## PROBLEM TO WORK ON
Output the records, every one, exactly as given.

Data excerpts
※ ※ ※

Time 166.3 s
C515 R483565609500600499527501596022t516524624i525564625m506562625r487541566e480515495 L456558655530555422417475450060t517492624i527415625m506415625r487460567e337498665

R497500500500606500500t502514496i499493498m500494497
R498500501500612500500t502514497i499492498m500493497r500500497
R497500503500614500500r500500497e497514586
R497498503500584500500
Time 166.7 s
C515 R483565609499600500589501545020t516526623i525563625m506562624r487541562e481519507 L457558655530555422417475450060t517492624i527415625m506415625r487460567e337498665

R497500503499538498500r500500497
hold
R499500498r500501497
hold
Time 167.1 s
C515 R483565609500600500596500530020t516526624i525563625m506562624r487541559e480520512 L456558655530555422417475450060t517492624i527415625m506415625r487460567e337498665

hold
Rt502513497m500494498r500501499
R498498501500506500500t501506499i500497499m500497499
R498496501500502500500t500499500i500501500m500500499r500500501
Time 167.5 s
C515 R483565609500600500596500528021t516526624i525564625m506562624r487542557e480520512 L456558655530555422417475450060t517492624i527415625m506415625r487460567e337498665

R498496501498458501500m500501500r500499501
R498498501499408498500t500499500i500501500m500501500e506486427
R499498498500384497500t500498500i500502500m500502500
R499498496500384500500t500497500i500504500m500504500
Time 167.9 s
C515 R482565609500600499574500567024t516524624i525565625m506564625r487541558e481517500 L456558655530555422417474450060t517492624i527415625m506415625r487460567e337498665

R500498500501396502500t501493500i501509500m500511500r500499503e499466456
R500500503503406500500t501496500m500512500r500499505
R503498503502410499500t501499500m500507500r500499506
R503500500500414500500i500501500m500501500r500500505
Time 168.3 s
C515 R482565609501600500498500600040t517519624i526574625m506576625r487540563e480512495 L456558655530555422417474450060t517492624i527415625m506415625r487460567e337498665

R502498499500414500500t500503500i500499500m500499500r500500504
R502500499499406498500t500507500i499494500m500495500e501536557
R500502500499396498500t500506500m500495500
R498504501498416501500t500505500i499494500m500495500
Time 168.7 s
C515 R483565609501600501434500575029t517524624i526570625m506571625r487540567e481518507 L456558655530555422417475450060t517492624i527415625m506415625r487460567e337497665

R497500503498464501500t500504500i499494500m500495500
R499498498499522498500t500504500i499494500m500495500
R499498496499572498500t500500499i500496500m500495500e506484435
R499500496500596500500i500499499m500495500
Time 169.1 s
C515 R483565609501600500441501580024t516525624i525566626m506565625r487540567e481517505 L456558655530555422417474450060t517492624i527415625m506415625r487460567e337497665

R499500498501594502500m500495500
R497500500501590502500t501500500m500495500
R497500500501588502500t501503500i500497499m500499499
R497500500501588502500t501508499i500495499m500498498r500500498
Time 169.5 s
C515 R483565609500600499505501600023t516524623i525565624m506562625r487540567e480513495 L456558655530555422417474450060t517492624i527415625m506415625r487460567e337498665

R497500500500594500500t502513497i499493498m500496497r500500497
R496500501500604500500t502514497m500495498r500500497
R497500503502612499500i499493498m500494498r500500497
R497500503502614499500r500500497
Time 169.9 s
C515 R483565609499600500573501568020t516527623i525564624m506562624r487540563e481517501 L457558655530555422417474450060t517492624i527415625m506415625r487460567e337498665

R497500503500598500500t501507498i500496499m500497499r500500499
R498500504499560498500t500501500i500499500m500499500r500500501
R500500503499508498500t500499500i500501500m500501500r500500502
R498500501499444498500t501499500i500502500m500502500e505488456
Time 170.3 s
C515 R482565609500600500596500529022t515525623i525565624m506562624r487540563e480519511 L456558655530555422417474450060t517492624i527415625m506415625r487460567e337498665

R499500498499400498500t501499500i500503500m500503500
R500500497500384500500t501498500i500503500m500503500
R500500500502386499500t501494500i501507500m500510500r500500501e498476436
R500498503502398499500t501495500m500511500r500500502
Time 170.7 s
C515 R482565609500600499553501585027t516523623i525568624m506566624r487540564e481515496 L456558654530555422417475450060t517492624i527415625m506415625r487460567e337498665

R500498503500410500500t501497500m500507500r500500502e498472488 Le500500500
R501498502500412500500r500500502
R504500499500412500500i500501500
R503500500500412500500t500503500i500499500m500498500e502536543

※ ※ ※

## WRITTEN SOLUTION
Time 166.3 s
C515 R483565609500600499527501596022t516524624i525564625m506562625r487541566e480515495 L456558655530555422417475450060t517492624i527415625m506415625r487460567e337498665

R497500500500606500500t502514496i499493498m500494497
R498500501500612500500t502514497i499492498m500493497r500500497
R497500503500614500500r500500497e497514586
R497498503500584500500
Time 166.7 s
C515 R483565609499600500589501545020t516526623i525563625m506562624r487541562e481519507 L457558655530555422417475450060t517492624i527415625m506415625r487460567e337498665

R497500503499538498500r500500497
hold
R499500498r500501497
hold
Time 167.1 s
C515 R483565609500600500596500530020t516526624i525563625m506562624r487541559e480520512 L456558655530555422417475450060t517492624i527415625m506415625r487460567e337498665

hold
Rt502513497m500494498r500501499
R498498501500506500500t501506499i500497499m500497499
R498496501500502500500t500499500i500501500m500500499r500500501
Time 167.5 s
C515 R483565609500600500596500528021t516526624i525564625m506562624r487542557e480520512 L456558655530555422417475450060t517492624i527415625m506415625r487460567e337498665

R498496501498458501500m500501500r500499501
R498498501499408498500t500499500i500501500m500501500e506486427
R499498498500384497500t500498500i500502500m500502500
R499498496500384500500t500497500i500504500m500504500
Time 167.9 s
C515 R482565609500600499574500567024t516524624i525565625m506564625r487541558e481517500 L456558655530555422417474450060t517492624i527415625m506415625r487460567e337498665

R500498500501396502500t501493500i501509500m500511500r500499503e499466456
R500500503503406500500t501496500m500512500r500499505
R503498503502410499500t501499500m500507500r500499506
R503500500500414500500i500501500m500501500r500500505
Time 168.3 s
C515 R482565609501600500498500600040t517519624i526574625m506576625r487540563e480512495 L456558655530555422417474450060t517492624i527415625m506415625r487460567e337498665

R502498499500414500500t500503500i500499500m500499500r500500504
R502500499499406498500t500507500i499494500m500495500e501536557
R500502500499396498500t500506500m500495500
R498504501498416501500t500505500i499494500m500495500
Time 168.7 s
C515 R483565609501600501434500575029t517524624i526570625m506571625r487540567e481518507 L456558655530555422417475450060t517492624i527415625m506415625r487460567e337497665

R497500503498464501500t500504500i499494500m500495500
R499498498499522498500t500504500i499494500m500495500
R499498496499572498500t500500499i500496500m500495500e506484435
R499500496500596500500i500499499m500495500
Time 169.1 s
C515 R483565609501600500441501580024t516525624i525566626m506565625r487540567e481517505 L456558655530555422417474450060t517492624i527415625m506415625r487460567e337497665

R499500498501594502500m500495500
R497500500501590502500t501500500m500495500
R497500500501588502500t501503500i500497499m500499499
R497500500501588502500t501508499i500495499m500498498r500500498
Time 169.5 s
C515 R483565609500600499505501600023t516524623i525565624m506562625r487540567e480513495 L456558655530555422417474450060t517492624i527415625m506415625r487460567e337498665

R497500500500594500500t502513497i499493498m500496497r500500497
R496500501500604500500t502514497m500495498r500500497
R497500503502612499500i499493498m500494498r500500497
R497500503502614499500r500500497
Time 169.9 s
C515 R483565609499600500573501568020t516527623i525564624m506562624r487540563e481517501 L457558655530555422417474450060t517492624i527415625m506415625r487460567e337498665

R497500503500598500500t501507498i500496499m500497499r500500499
R498500504499560498500t500501500i500499500m500499500r500500501
R500500503499508498500t500499500i500501500m500501500r500500502
R498500501499444498500t501499500i500502500m500502500e505488456
Time 170.3 s
C515 R482565609500600500596500529022t515525623i525565624m506562624r487540563e480519511 L456558655530555422417474450060t517492624i527415625m506415625r487460567e337498665

R499500498499400498500t501499500i500503500m500503500
R500500497500384500500t501498500i500503500m500503500
R500500500502386499500t501494500i501507500m500510500r500500501e498476436
R500498503502398499500t501495500m500511500r500500502
Time 170.7 s
C515 R482565609500600499553501585027t516523623i525568624m506566624r487540564e481515496 L456558654530555422417475450060t517492624i527415625m506415625r487460567e337498665

R500498503500410500500t501497500m500507500r500500502e498472488 Le500500500
R501498502500412500500r500500502
R504500499500412500500i500501500
R503500500500412500500t500503500i500499500m500498500e502536543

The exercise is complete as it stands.